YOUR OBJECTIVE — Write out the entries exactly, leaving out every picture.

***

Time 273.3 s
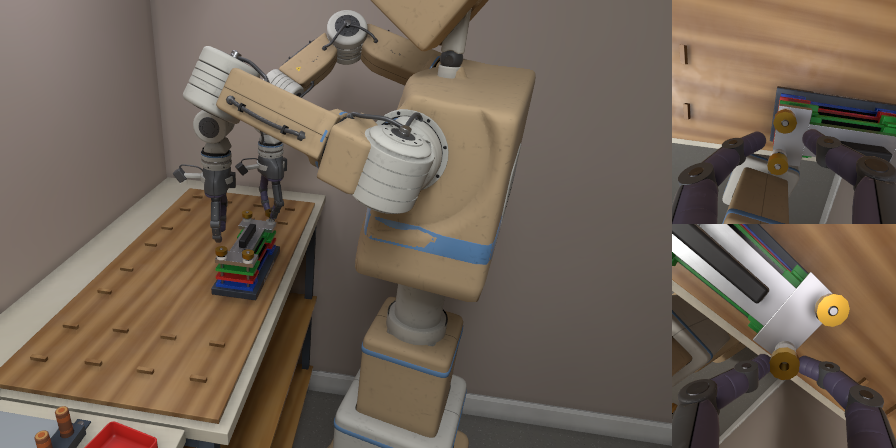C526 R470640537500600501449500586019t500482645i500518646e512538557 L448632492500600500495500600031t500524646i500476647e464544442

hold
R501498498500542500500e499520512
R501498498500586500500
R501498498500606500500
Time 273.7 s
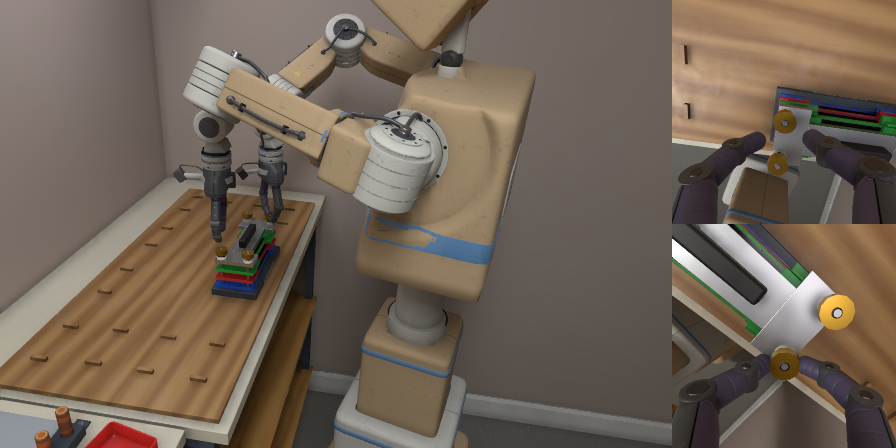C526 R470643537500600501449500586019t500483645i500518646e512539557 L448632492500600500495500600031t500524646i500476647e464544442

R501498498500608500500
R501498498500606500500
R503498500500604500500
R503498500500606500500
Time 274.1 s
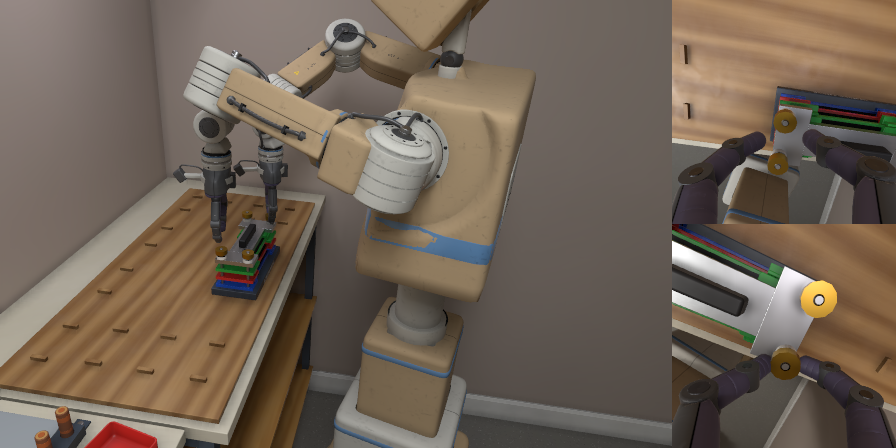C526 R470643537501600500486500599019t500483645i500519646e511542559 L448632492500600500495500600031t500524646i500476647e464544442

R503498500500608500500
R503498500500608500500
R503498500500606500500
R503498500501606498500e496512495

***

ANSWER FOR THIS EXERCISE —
Time 273.3 s
C526 R470640537500600501449500586019t500482645i500518646e512538557 L448632492500600500495500600031t500524646i500476647e464544442

hold
R501498498500542500500e499520512
R501498498500586500500
R501498498500606500500
Time 273.7 s
C526 R470643537500600501449500586019t500483645i500518646e512539557 L448632492500600500495500600031t500524646i500476647e464544442

R501498498500608500500
R501498498500606500500
R503498500500604500500
R503498500500606500500
Time 274.1 s
C526 R470643537501600500486500599019t500483645i500519646e511542559 L448632492500600500495500600031t500524646i500476647e464544442

R503498500500608500500
R503498500500608500500
R503498500500606500500
R503498500501606498500e496512495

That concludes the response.